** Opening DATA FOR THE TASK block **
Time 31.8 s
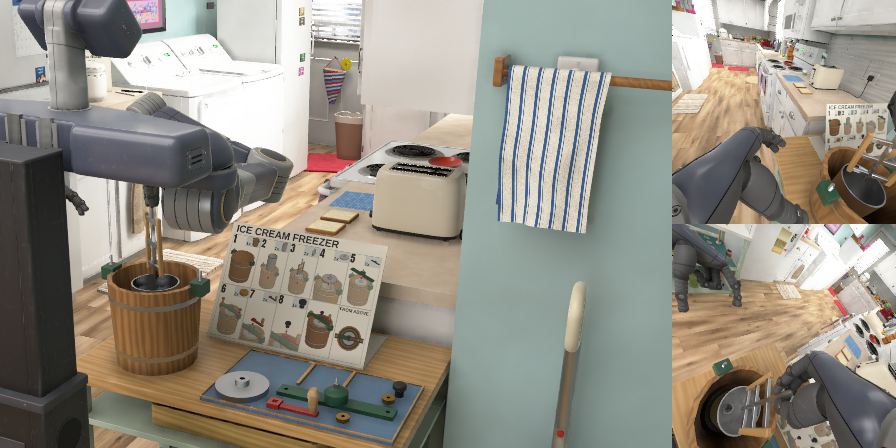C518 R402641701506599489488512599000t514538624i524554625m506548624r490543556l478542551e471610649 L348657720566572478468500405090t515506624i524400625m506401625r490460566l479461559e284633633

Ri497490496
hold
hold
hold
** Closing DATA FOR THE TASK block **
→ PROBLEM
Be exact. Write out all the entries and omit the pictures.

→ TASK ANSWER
Time 31.8 s
C518 R402641701506599489488512599000t514538624i524554625m506548624r490543556l478542551e471610649 L348657720566572478468500405090t515506624i524400625m506401625r490460566l479461559e284633633

Ri497490496
hold
hold
hold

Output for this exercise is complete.